Another appellate court in a case presenting a similar service issue, however, held the opposite: Section 1608(a)(3) does not authorize service on a foreign embassy.11
II. THE SUPREME COURT’S DECISION
To resolve the conflicting interpretations, the Supreme Court addressed the question “is [service under section 1608(a)(3)] satisfied when a service packet that names the foreign minister is mailed to the foreign state’s embassy in the United States”?12 The Court concluded that service is not satisfied in those circumstances.
The Court focused on the plain text of the FSIA:
- First, the Court considered the plain meaning of section 1608(a)(3), which requires service to be effected “by any form of mail requiring a signed receipt, to be addressed and dispatched … to the head of the ministry of foreign affairs of the foreign state concerned.”13 It considered the word “dispatch” to connote sending a letter directly to a recipient.14 The Court defined the word “address” to mean “a residence or place of business.”15 Because a foreign nation’s embassy in the United States is neither a residence nor the usual place of business of the foreign minister, service on a foreign nation’s embassy did not entail sending a letter directly to the foreign minister. A minister’s customary office is the place he or she works, “not a farflung outpost” abroad, visited “at most occasionally.”16
- Second, the Court examined section 1608(a)(3) in its statutory context, particularly in relation to section 1608(c), which sets out the rules for when service occurs. Under each rule, service occurs “only when there is a strong basis” to conclude that the foreign official will “very shortly thereafter” receive the service packet and know what do next.17 A mailroom employee, in a U.S.-based embassy, could not be relied on to provide that notification. Accordingly, a harmonious reading of sections 1608(a)(3) and (c) requires that the service packet be sent to a foreign minister’s office in his or her home country.18
- Third, the Court observed that a contrary reading of section 1608(a)(3) would make it easier to serve a foreign minister than a foreign individual. Service on a foreign individual requires a signature by the addressee or other evidence of delivery to the addressee.19 Service on a foreign minister through that foreign state’s embassy would not bear the signature of the foreign minister.20
III. IMPLICATIONS OF THE DECISION
The Court focused on resolving the appellate courts’ conflicting interpretations of section 1608(a)(3). At the same time, its decision avoided a potential conflict with the international law obligations of the United States over whether service of process on an embassy is an impermissible intrusion on the “inviolability” of foreign missions under the Vienna Convention on Diplomatic Relations.22 By holding that service by mail with signed receipt under section 1608(a)(3) cannot be validly made on a foreign embassy, the Court’s decision “has the virtue of avoiding potential tension” with the Convention.23 Applying the Court’s ruling should not present any question of compliance with the Convention in the future.

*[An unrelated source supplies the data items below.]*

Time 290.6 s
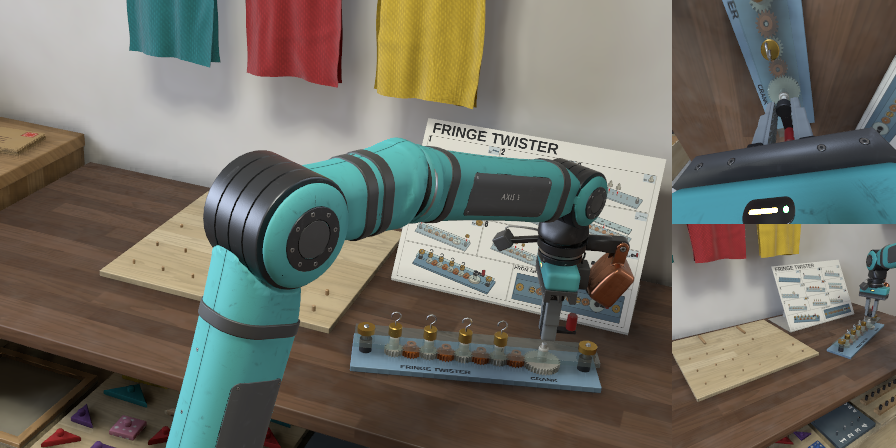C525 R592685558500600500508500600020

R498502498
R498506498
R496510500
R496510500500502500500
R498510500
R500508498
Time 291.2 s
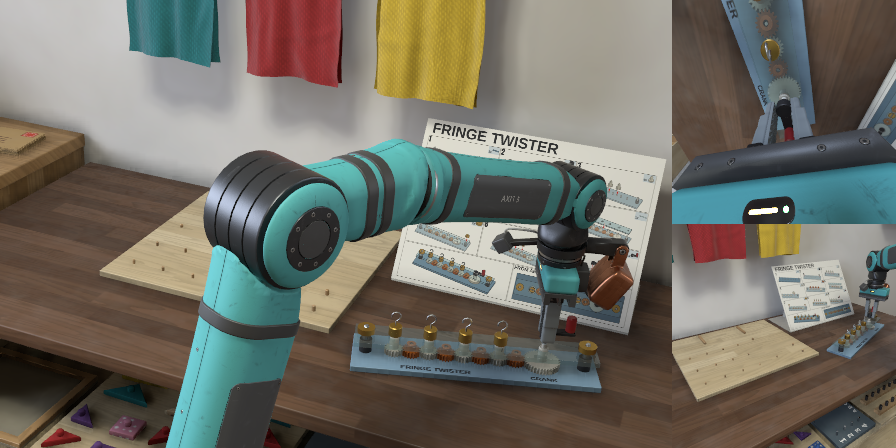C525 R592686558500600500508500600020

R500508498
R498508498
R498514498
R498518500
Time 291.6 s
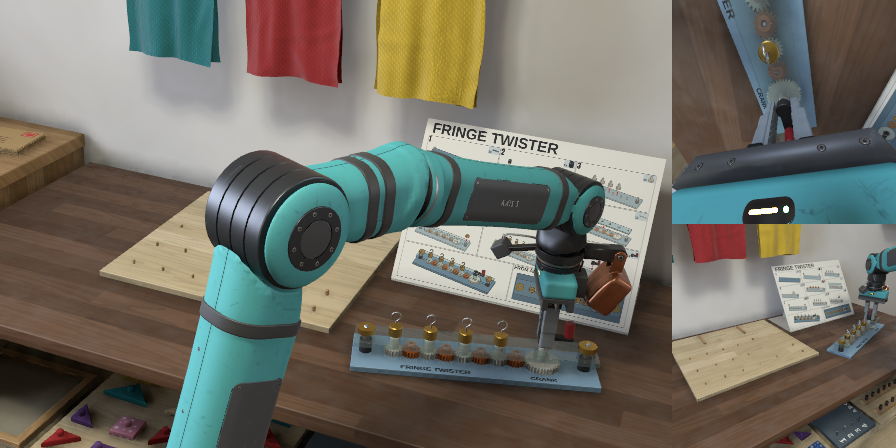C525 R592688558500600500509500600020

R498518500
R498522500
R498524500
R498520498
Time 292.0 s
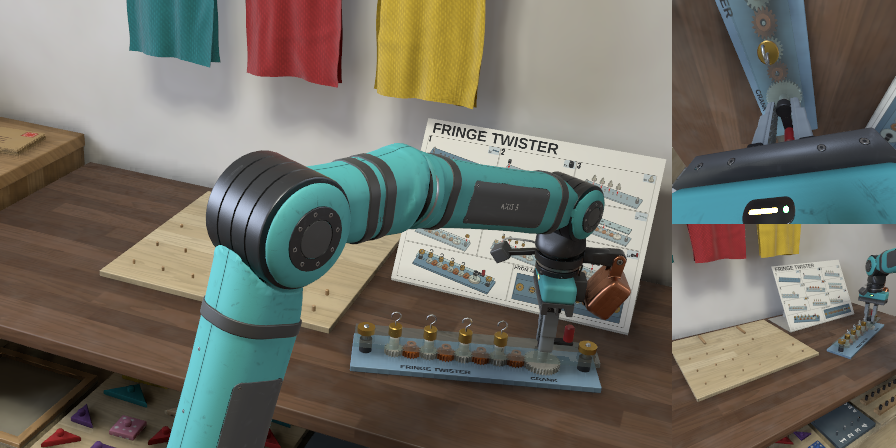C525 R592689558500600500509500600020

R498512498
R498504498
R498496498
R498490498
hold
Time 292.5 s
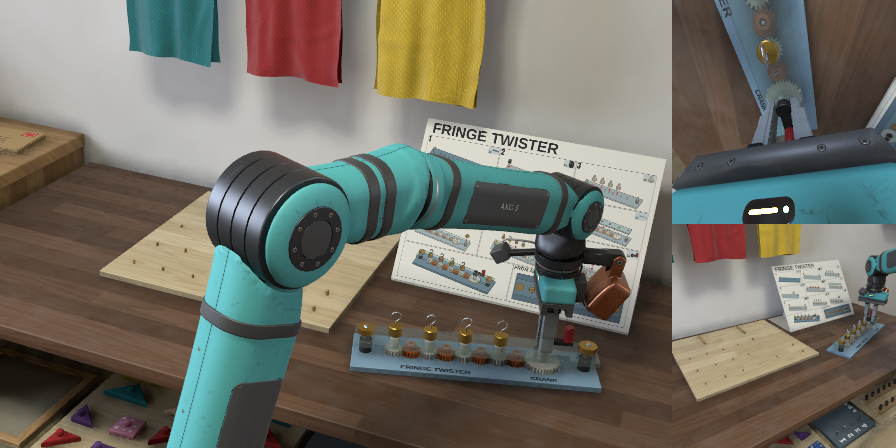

1The FSIA is codified at 28 U.S.C. §§1330, 1132, 1391(f), 1441(d), 1602-1611. Foreign states are immune from suit in U.S. courts, unless an exception to immunity provided by the FSIA applies. See 28 U.S.C. §§1604, 1605-1607.
2See Argentine Republic v. Amerada Hess Shipping Corp., 488 U.S. 428 (1989).
328 U.S.C. §1608(a).
4See Republic of Sudan v. Harrison, 587 U.S. ̲ ̲ ̲ (2019).
5Specifically, section 1608 sets out, in hierarchical order, four methods to accomplish service: first, by special arrangement for service between the complainant and the foreign state; second, if no special arrangement is available, then by the rules in an applicable convention on service of judicial documents; third, if service cannot be made under the foregoing two methods, by mail requiring signed receipt to the ministry of foreign affairs; or, fourth, if service cannot be made within 30 days under the third method, then by mail requiring a signed receipt to the Director of Special Counselor Services and through diplomatic channels. See 28 U.S.C. §1608(a) (emphasis added).
6A service packet includes a copy of the summons and complaint.
7Harrison, 587 U.S. at 1. Justice Thomas dissented. See Republic of Sudan v. Harrison, 587 U.S. ̲ ̲ ̲ (2019) (Thomas, J., dissenting).
8Id. at 3.
9Id. at 3-4.
10Harrison v. Republic of Sudan, 802 F.3d 399, 404-06 (2d Cir. 2015); see also Harrison v. Republic of Sudan, No. 14-121cv, slip op. at 6, 9-10 (2d Cir. 2016) (denying petition for rehearing en banc).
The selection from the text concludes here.